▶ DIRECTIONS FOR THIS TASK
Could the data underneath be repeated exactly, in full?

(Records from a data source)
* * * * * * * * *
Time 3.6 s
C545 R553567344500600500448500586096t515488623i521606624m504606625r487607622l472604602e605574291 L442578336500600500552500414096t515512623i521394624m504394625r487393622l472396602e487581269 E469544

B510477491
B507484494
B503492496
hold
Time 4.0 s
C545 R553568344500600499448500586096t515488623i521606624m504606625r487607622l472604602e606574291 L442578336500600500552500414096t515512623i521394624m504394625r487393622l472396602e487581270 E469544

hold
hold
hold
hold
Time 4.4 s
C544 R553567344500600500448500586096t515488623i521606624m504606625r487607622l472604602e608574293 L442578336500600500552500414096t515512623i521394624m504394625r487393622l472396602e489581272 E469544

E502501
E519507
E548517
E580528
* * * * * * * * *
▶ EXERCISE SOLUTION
Time 3.6 s
C545 R553567344500600500448500586096t515488623i521606624m504606625r487607622l472604602e605574291 L442578336500600500552500414096t515512623i521394624m504394625r487393622l472396602e487581269 E469544

B510477491
B507484494
B503492496
hold
Time 4.0 s
C545 R553568344500600499448500586096t515488623i521606624m504606625r487607622l472604602e606574291 L442578336500600500552500414096t515512623i521394624m504394625r487393622l472396602e487581270 E469544

hold
hold
hold
hold
Time 4.4 s
C544 R553567344500600500448500586096t515488623i521606624m504606625r487607622l472604602e608574293 L442578336500600500552500414096t515512623i521394624m504394625r487393622l472396602e489581272 E469544

E502501
E519507
E548517
E580528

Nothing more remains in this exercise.